The spaceship tore in two pieces. Half of it fell on the lawn, which wasn’t s’bad, but the other half floated down on the main roof, still shootin off a few final rockets, one of which crashed through an upstairs window, lightin the curtains afire as it went.

Ma turned to me and said, ‘Well, that ain’t good.’

‘No,’ I said, ‘looks pretty poor, don’t it?’

She said, ‘I guess you better call the fire department, Alden. In fact, I guess you better call two or three of em, or there’s gonna be cooked woods from the lake to the Castle County line.’

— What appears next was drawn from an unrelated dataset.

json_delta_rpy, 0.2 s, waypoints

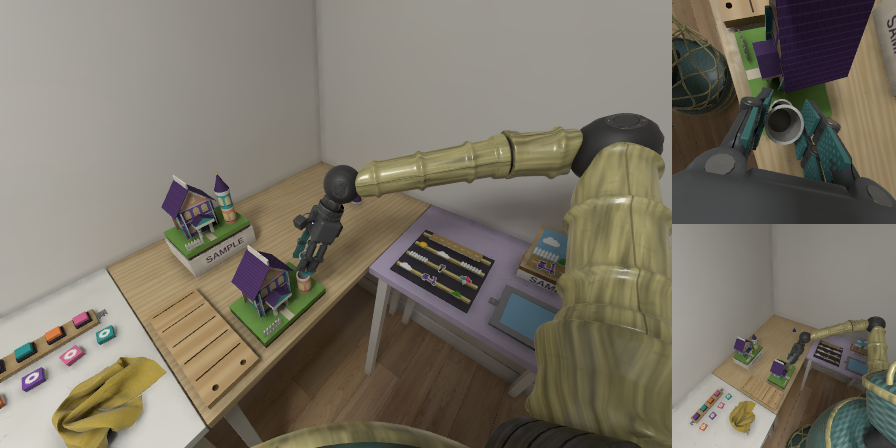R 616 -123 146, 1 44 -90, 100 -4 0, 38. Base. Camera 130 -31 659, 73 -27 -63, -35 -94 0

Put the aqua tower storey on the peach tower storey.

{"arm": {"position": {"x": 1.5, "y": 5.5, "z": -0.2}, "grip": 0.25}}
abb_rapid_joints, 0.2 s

I turned to run back to the cabin and get my phone, but she caught my arm. There was this funny little smile on her face. ‘Before you go,’ she said, ‘take a glance at that.’

She pointed across the lake. By then the whole house was afire, so there wasn’t no trouble seein what she was pointin at. There was no one on their dock anymore, but one thing got left behind: the goddam trumpet.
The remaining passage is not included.